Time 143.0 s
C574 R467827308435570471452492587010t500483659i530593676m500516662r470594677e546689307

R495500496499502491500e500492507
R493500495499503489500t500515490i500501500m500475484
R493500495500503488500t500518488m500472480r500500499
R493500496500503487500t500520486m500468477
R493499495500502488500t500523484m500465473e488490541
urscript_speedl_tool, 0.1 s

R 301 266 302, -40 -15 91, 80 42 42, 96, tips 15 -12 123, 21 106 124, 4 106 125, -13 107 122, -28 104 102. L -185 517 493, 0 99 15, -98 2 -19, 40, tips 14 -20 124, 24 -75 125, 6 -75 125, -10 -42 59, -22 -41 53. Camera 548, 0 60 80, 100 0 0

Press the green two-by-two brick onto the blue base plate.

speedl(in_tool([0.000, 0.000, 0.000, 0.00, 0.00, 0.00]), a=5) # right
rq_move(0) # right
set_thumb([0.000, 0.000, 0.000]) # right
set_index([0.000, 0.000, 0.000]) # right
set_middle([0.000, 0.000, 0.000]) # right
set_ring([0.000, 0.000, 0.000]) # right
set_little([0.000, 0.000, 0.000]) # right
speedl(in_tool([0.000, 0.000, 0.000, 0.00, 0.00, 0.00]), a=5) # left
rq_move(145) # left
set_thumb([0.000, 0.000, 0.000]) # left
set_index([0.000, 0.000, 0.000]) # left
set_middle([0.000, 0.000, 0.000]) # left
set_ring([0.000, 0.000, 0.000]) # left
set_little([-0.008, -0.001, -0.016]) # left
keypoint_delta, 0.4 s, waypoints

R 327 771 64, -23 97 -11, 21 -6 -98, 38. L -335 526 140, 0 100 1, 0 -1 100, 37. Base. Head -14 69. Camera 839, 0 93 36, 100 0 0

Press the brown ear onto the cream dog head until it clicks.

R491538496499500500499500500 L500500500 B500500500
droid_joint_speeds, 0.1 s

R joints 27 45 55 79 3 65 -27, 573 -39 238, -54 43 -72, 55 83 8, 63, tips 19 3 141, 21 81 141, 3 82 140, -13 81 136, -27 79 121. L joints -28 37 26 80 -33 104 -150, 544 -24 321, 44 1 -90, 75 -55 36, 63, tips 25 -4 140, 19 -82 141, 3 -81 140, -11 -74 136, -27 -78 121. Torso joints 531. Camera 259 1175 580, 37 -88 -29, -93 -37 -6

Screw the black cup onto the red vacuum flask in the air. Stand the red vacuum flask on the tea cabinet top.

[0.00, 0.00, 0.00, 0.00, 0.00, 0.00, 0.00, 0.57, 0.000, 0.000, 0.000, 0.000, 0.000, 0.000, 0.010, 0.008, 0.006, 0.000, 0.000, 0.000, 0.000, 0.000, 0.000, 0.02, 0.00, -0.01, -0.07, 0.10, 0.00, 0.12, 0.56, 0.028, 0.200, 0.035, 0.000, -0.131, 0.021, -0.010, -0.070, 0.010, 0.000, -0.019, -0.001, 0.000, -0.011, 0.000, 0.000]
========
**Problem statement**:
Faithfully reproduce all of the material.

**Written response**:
Time 143.0 s
C574 R467827308435570471452492587010t500483659i530593676m500516662r470594677e546689307

R495500496499502491500e500492507
R493500495499503489500t500515490i500501500m500475484
R493500495500503488500t500518488m500472480r500500499
R493500496500503487500t500520486m500468477
R493499495500502488500t500523484m500465473e488490541
urscript_speedl_tool, 0.1 s

R 301 266 302, -40 -15 91, 80 42 42, 96, tips 15 -12 123, 21 106 124, 4 106 125, -13 107 122, -28 104 102. L -185 517 493, 0 99 15, -98 2 -19, 40, tips 14 -20 124, 24 -75 125, 6 -75 125, -10 -42 59, -22 -41 53. Camera 548, 0 60 80, 100 0 0

Press the green two-by-two brick onto the blue base plate.

speedl(in_tool([0.000, 0.000, 0.000, 0.00, 0.00, 0.00]), a=5) # right
rq_move(0) # right
set_thumb([0.000, 0.000, 0.000]) # right
set_index([0.000, 0.000, 0.000]) # right
set_middle([0.000, 0.000, 0.000]) # right
set_ring([0.000, 0.000, 0.000]) # right
set_little([0.000, 0.000, 0.000]) # right
speedl(in_tool([0.000, 0.000, 0.000, 0.00, 0.00, 0.00]), a=5) # left
rq_move(145) # left
set_thumb([0.000, 0.000, 0.000]) # left
set_index([0.000, 0.000, 0.000]) # left
set_middle([0.000, 0.000, 0.000]) # left
set_ring([0.000, 0.000, 0.000]) # left
set_little([-0.008, -0.001, -0.016]) # left
keypoint_delta, 0.4 s, waypoints

R 327 771 64, -23 97 -11, 21 -6 -98, 38. L -335 526 140, 0 100 1, 0 -1 100, 37. Base. Head -14 69. Camera 839, 0 93 36, 100 0 0

Press the brown ear onto the cream dog head until it clicks.

R491538496499500500499500500 L500500500 B500500500
droid_joint_speeds, 0.1 s

R joints 27 45 55 79 3 65 -27, 573 -39 238, -54 43 -72, 55 83 8, 63, tips 19 3 141, 21 81 141, 3 82 140, -13 81 136, -27 79 121. L joints -28 37 26 80 -33 104 -150, 544 -24 321, 44 1 -90, 75 -55 36, 63, tips 25 -4 140, 19 -82 141, 3 -81 140, -11 -74 136, -27 -78 121. Torso joints 531. Camera 259 1175 580, 37 -88 -29, -93 -37 -6

Screw the black cup onto the red vacuum flask in the air. Stand the red vacuum flask on the tea cabinet top.

[0.00, 0.00, 0.00, 0.00, 0.00, 0.00, 0.00, 0.57, 0.000, 0.000, 0.000, 0.000, 0.000, 0.000, 0.010, 0.008, 0.006, 0.000, 0.000, 0.000, 0.000, 0.000, 0.000, 0.02, 0.00, -0.01, -0.07, 0.10, 0.00, 0.12, 0.56, 0.028, 0.200, 0.035, 0.000, -0.131, 0.021, -0.010, -0.070, 0.010, 0.000, -0.019, -0.001, 0.000, -0.011, 0.000, 0.000]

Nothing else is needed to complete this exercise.